Hindu weddings are so fucking pretty as long as everything is in focus it’s just <3

It’s– they’re just. Fabrics! Henna! People! Food! Lavish décor! Usually good lighting! It’s three to seven days long! People actually look like they’re having fun! Everyone is exquisitely dressed! There are clearly various traditions of giving gifts because there are always so many pictures of various people looking interested in small exquisite objects or trays of food or whatever! It is impossible to take an un-charming photograph regardless of what you’re aiming at! Every single surface is embellished!

It helps probably that the sorts of people locally who are having Hindu weddings are generally surgeons and the like. The local community tends to be fairly affluent, so they’re really nice weddings and would be really nice regardless. But– the outfits! There’s always a white horse, too, that a man is always looking extremely uncomfortable about, because these are not the sorts of people who have spent a great deal of time horseback. But the horse always looks gloriously beautiful in the photos, and for real, more weddings should have horses in them. Also apparently they’re multi-day events so you get great outfit changes and a higher proportion of non-drunk people in the pictures.

I hate printing American Christian-ish-etcetera weddings, because #1 a white dress makes it super hard to get the exposure of the faces right (oh and worse than a white ppl wedding = a Black ppl wedding because no way are you going to get the exposure right, you just have to blow out the exquisite dress into a froth of overexposed nothingness in the interests of the bride getting to have a face, did the photographer do a good job at mitigating this?
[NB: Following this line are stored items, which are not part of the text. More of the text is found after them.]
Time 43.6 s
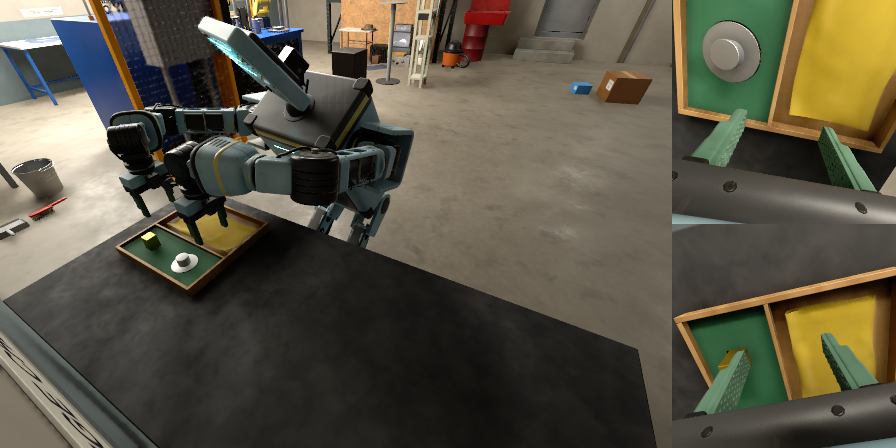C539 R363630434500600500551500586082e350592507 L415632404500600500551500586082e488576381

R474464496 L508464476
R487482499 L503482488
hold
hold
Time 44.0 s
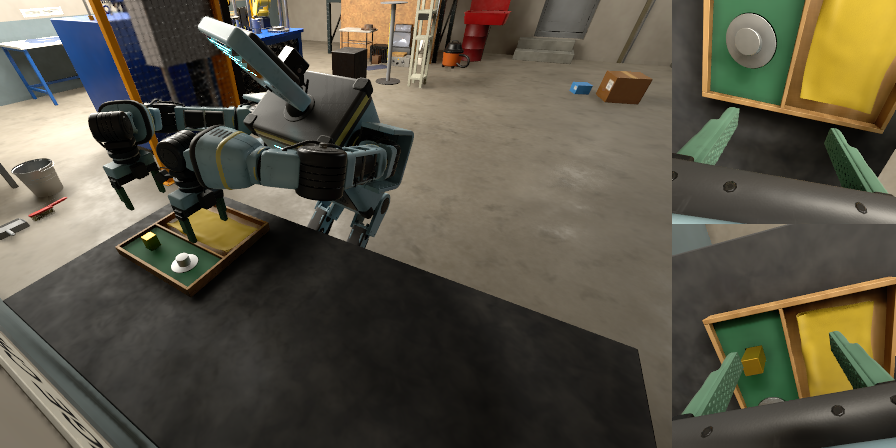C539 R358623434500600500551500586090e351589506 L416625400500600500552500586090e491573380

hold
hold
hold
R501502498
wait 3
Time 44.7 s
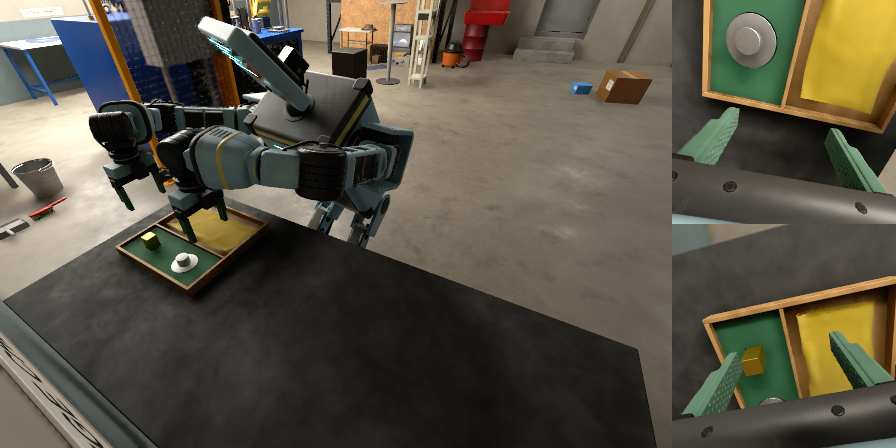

I’ll save you the question, the answer is no, and to be fair the camera was probably not designed for the task.) #2 a black tux only compounds the issue (this cloud-wearing lady is marrying the void, apparently), #3 churches are uniformly excruciatingly poorly-lit, #4 reception halls are also uniformly hideous at least lighting-wise and usually in all other ways too, #5 the formal photos are always awkward and hard to correct exposure for and also extremely repetitive, everyone does the exact same poses, and #6 the candids are worse because nobody’s ever in focus, people’s idea of formal-wear is so dismal, half the guests are drunk by the time the photographer gets around to taking candids— 

Printing wedding photos was my least favorite photo-finishing job, but Hindu weddings? I would do that all goddamn day and never stop being delighted.